While I was flying home from Amman (I was on a trip to see our partners in the Middle East and not involved in any way with the initial production of the Benghazi analysis), the analysts were completing their first full report on what had happened, a piece that would be published and shown to senior policy-makers and to Congress on the morning of September 13.

A short item was published in the early-morning hours of September 12, but it was largely a summary of the few facts we had in
the immediate aftermath of the attacks. That update contained a crucial error that would come back to haunt us. In a single sentence, the September 12 item characterized the attack as an organized military assault. When this characterization was not included in the piece the next day (the thirteenth), many critics saw the change as evidence that the intelligence community was politicizing the analysis. Nothing could be further from the truth.

The real story behind the September 12 report involves nothing nearly as nefarious as changing analysis for political purposes. What really happened is that the critical sentence was not written by the analysts. It was added after the analysts had finished their work and gone home for the night. It was written by a senior CIA editor with expertise in military matters but no expertise in Libya or what had just happened in Benghazi. This editor added the sentence because she thought the early-morning update on the twelfth needed a bottom line. She never showed the sentence to the analysts; had she done so, they would have removed it. When the analysts came in the next morning, they complained vehemently about the edit. This is how a simple bureaucratic screw-up became fodder for allegations of a political cover-up.

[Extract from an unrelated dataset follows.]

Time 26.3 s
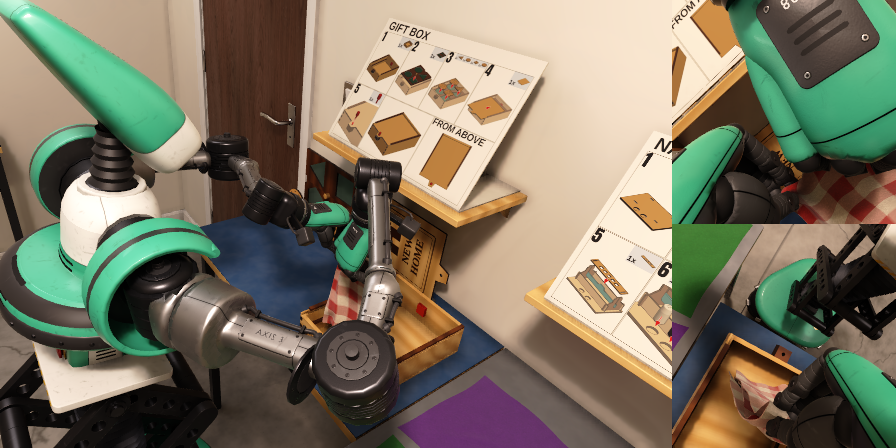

The September 13 piece—the first piece to go beyond a simple factual update—said four things. First, that the assault on the TMF had been a spontaneous event that evolved from a protest outside the TMF. Second, that the protest and subsequent attack had been motivated by what had happened in Cairo earlier in the day (there was no mention in the piece of the YouTube video defaming the Prophet Muhammad). Third, that there was evidence of extremist involvement in the attack, and by “extremists” the analysts absolutely meant terrorist involvement, because
extremist
and
terrorist
are synonyms to terrorism analysts. Indeed, the piece reported that people with ties to al Qa‘ida had been involved in the attack. The bottom line here is important: the analysts thought Benghazi
was terrorism from the beginning. And whether or not the assault evolved from a protest, it was still very much a terrorist attack. Fourth and finally, the September 13 piece said that there was no evidence of significant planning on the part of those responsible—not days, weeks, or months ahead of time. Hours perhaps—but no longer than that.

The analysts came to these conclusions on their own—with no interference from the White House, the State Department, or the CIA leadership, including me. In fact, all of these judgments were coordinated across the intelligence community, making them IC judgments, not just CIA ones (so if there was a conspiracy, it was a big one, involving multiple analysts and agencies). Contrary to statements by the media and a few senators, I played no role in the judgment that there had been a protest.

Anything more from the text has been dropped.